Carbofuran may be interacting at the level of protein biosynthesis or degradation

The results of the present investigation show a significant reduction in the protein content of liver, brain and serum in carbofuran treated rats. A similar decrease in protein content was observed in rats exposed to sodium arsenite (Kaltreider et al., 2001, Nandi et al., 2005). The decrease in the protein content in the studied tissues may be due to binding of carbofuran to glucocorticoid hormone receptor complexes and selectively inhibiting GR-mediated transcription to turn on the genes of protein synthesis (Kaltreider et al., 2001). Alternatively, it could also be increased protein degradation in the tissues. The reduction in plasma protein in animals treated with xenobiotics has been attributed to the changes in metabolism of proteins and free amino acids in the liver. In addition, the low levels of protein detected in the present investigation could be associated to the excessive loss of protein through nephrosis (Yousef et al., 2006).

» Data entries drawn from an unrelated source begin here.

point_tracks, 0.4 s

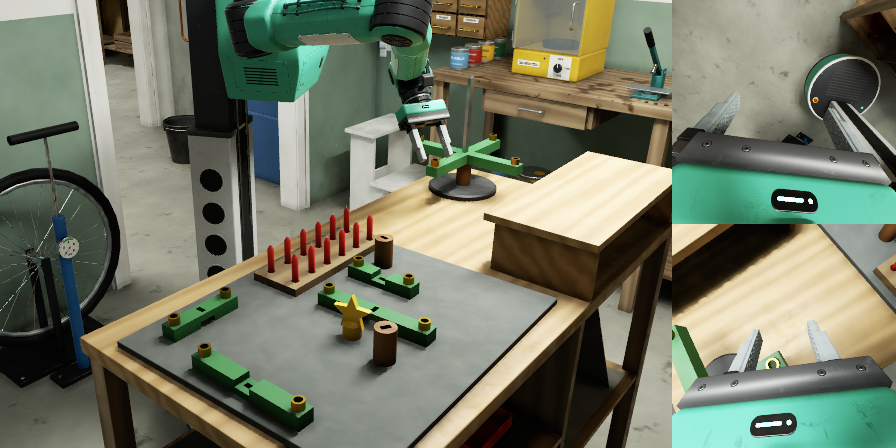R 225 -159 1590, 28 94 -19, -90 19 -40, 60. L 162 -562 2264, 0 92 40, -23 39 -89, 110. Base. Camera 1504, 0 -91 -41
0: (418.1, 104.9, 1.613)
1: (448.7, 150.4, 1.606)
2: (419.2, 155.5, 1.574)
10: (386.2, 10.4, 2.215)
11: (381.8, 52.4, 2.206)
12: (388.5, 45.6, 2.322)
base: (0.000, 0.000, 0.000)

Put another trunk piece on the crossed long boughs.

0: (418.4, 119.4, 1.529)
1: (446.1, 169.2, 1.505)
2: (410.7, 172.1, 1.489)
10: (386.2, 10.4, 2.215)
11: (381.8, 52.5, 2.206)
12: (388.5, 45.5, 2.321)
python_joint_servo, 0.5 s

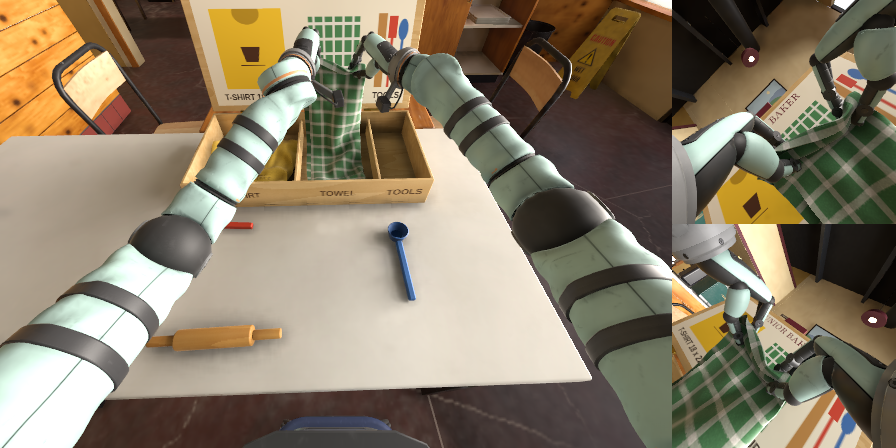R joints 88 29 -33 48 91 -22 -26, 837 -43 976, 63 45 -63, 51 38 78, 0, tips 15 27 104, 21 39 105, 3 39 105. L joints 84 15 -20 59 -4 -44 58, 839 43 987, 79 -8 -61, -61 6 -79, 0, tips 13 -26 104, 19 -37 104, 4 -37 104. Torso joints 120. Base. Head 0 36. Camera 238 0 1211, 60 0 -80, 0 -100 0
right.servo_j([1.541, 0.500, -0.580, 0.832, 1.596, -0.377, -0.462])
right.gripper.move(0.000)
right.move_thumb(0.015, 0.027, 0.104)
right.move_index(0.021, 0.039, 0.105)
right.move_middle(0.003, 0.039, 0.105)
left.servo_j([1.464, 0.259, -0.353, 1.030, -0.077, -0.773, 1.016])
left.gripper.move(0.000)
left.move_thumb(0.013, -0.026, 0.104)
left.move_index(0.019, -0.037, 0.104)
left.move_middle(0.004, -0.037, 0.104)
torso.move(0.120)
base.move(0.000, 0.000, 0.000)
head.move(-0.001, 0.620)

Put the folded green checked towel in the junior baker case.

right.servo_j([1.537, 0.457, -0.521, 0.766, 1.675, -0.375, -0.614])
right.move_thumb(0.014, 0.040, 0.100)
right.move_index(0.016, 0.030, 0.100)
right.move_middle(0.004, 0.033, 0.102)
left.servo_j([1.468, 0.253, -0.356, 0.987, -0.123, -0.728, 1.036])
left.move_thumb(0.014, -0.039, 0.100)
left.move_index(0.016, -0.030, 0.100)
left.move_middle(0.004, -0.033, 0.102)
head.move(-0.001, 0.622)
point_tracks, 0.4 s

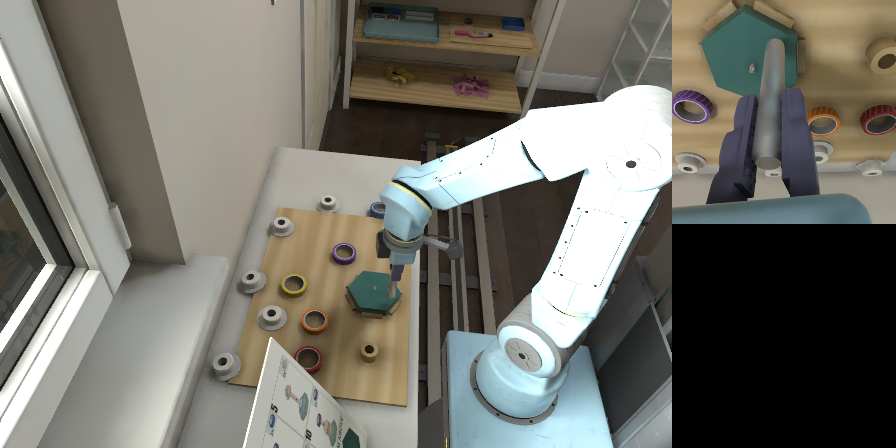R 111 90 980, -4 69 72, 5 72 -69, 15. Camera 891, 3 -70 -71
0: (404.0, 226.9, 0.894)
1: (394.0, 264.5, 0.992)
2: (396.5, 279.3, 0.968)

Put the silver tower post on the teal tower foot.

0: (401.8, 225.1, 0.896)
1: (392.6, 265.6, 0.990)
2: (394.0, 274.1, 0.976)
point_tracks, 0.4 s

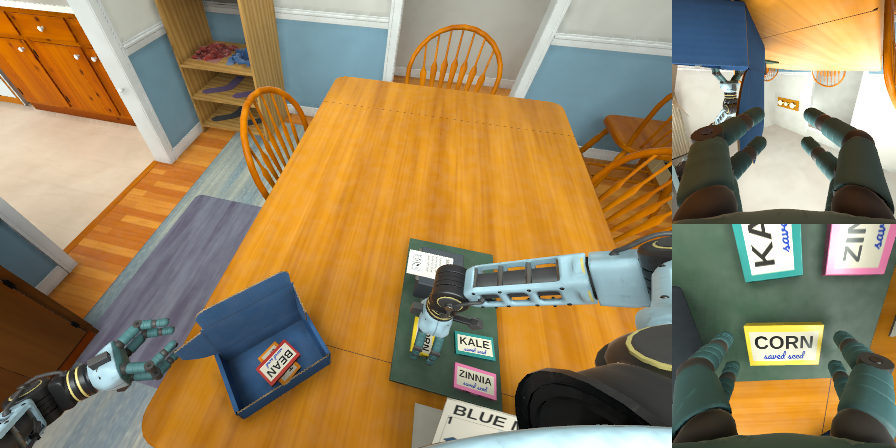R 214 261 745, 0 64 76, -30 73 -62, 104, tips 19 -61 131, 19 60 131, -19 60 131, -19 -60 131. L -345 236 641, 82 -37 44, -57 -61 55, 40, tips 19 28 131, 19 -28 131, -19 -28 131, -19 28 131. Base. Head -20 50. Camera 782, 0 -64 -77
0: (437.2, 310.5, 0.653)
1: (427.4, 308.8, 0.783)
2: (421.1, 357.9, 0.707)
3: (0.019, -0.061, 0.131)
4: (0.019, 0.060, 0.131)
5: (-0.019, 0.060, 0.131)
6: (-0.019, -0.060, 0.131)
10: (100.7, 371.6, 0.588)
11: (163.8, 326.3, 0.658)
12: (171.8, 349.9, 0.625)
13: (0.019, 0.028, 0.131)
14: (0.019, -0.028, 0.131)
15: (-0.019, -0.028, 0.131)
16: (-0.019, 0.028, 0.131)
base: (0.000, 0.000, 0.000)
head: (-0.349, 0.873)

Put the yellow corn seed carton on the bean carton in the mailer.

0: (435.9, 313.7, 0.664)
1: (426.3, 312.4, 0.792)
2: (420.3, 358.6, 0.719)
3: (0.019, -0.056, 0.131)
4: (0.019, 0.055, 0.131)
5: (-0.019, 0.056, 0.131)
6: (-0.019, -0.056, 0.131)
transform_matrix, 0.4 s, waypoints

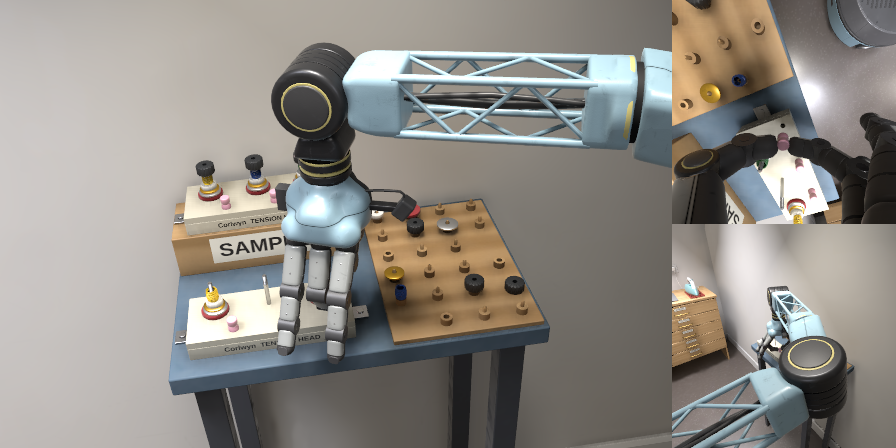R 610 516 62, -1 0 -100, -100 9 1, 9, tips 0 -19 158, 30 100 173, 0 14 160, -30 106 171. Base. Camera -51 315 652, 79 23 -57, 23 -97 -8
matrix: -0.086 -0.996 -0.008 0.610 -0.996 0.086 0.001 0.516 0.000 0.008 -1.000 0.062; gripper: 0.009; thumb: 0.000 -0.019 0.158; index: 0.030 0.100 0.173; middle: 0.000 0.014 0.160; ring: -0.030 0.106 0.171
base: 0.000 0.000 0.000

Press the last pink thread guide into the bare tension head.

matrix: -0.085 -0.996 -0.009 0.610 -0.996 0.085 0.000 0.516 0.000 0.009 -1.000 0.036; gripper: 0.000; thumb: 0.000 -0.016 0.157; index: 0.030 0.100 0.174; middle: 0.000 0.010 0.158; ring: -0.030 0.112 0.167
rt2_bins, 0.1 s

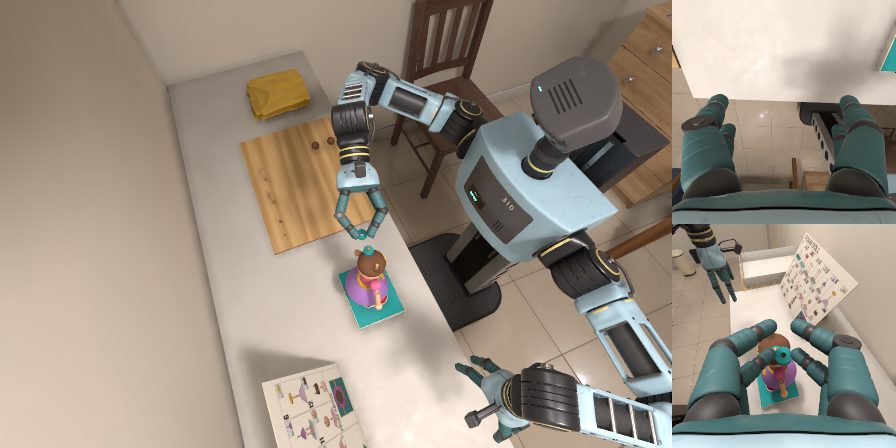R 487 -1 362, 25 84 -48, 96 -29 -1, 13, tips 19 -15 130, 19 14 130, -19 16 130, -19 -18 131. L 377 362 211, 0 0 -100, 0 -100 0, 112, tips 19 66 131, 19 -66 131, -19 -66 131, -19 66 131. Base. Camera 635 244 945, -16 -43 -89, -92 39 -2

Curcumin mediated amelioration of carbofuran induced toxicity in rat

Curcumin is the active ingredient in the dietary spice turmeric (Curcuma longa). Curcumin is a free radical scavenger, hydrogen donor and exhibits both pro- and antioxidant activities. It also binds metals like iron, copper and can therefore functions as an iron chelator. Curcumin is remarkably non-toxic and exhibits limited bioavailability (Hatcher et al., 2008). The adverse effects of carbofuran and other pesticides have been shown to be attenuated by antioxidants (Milatovic et al., 2006). Curcumin (diferuloylmethane) is a phenolic compound which is used for imparting color and flavor to food, possesses antioxidant properties (Sharma, 1976, Araujo and Leon, 2001). In the present study curcumin was observed to alleviate the adverse effects of carbofuran on rat brain. Similar ameliorative effects of curcumin have been described by other workers (Tanwar et al., 2010). Though there are reports indicating the antioxidative and pro-oxidative properties of curcumin at lower and higher doses, respectively, the exact mechanism of interaction of curcumin with LDH is not known (Tanwar et al., 2010).

Conclusion

The results of the present study show the toxic effects of carbofuran on the brain, liver and serum of rats. Carbofuran also caused significant alterations in the concentrations of pyruvic acid in the brain and liver of treated rats. This was accompanied by significant alterations in LDH activity and protein content in the brain, liver and serum of carbofuran treated rats. Though the reasons of these changes have been explained above, studies are needed to confirm the hypothesis that increased LDH activity in brain under influence of pesticide is regulated via inhibition of Kreb’s cycle and allosteric regulation of the pyruvate dehydrogenase complex. The amelioration of these toxic effects by curcumin treatment in rats indicates that this antioxidant compound has potential to mitigate carbofuran induced toxicity in mammalian systems.